I learned how necessary this transition was firsthand. After a reorganization at a global manufacturing firm, my finance team was staffed with just two business analysts. This lean team was responsible for reporting and analyzing financial results for 25 portfolio companies every month within two business days. It simply wasn’t feasible for two people to complete this spreadsheet-based copy-and-paste project within 48 hours. Automation was the only solution.

We invested a small amount into robotic process automation to handle routine reporting processes and restructured the team’s approach, helping the two analysts become experts in business intelligence and visualization programming. Using these technologies, the two were able to complete the reporting tasks in one working day. They used the time they saved to undertake analysis and work with business leaders to complement the reporting with actionable insights.

Seizing on these learnings, our corporate development teams took a similar approach: They automated their monthly outreach, allowing them to contact 10 times the number of prospective acquisition targets and thus cultivate a larger partner pipeline.

5. Talent and Culture

One valuable way a CFO can take a more strategic role is by becoming more directly involved in recruiting and cultivating talent. Instead of just advising HR on staffing requirements, a strategic CFO will partner with HR to create opportunities to bring high-performing financial talent into the organization.

 

The functional CFO partners with HR in an advisory capacity, but plays little to no direct role in facilitating learning and development plans and team activities. The strategic CFO partners with the head of HR to invest in talent development and takes an active role in recruiting, training, and retaining talent.

 

For instance, I once helped recruit a very talented executive to a small healthcare device manufacturing company that my firm owned, even though I knew we were going to sell it within the next year. We asked this person to join as the vice president of finance, stabilize the company, and successfully complete the sale—even though we didn’t have a specific role lined up for him afterward. This would have been a hard sell had we not approached this candidate with transparency, honesty, and a commitment to retaining him in a senior role.

A year after the sale, we delivered on the commitment and he became CFO of our largest portfolio business. Three years later, he was promoted to be the holding company finance chief, overseeing all portfolio companies.

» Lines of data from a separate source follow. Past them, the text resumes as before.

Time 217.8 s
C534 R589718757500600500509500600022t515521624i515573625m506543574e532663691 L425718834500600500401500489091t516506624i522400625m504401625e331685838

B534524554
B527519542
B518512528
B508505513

As CFO, taking an active role in developing a high-potential finance leader meant I was contributing to the company’s long-term strategy by helping to secure an employee who could steer the company in a post-sale future. While all of this transpired in the finance department, others in different functional areas noticed and adopted similar approaches to recruiting and cultivating high-potential talent in sales, marketing, operations, and technology.

6. Strategic Planning

Companies value the hard data and empirical mindset that a finance chief lends to strategic planning. The CFO can use this as an opportunity to contribute to the transformation of a company’s commercial goals or capabilities, for instance, by championing acquisitions or introducing partnerships to extend competitive advantages.

 

The functional CFO ensures the company’s financial health, prepares for growth driven by the CEO, and maintains operational continuity. The strategic CFO collaborates with leadership to create a revenue and profitability growth plan for the next three to five years, and harnesses data and external expertise to envision how new technologies, capabilities, and partners can transform the business.

 

I had the opportunity to put this into action while working with an emerging markets cardiovascular diagnostic company that made heart monitors. The company had aggregated terabytes of heart rhythm data through the thousands of devices it had sold. This data was a unique asset, but the company didn’t use the information for any commercial purposes. As CFO, I considered any large source of unique data as a potential opportunity in a world where SaaS business models can be commercialized quickly.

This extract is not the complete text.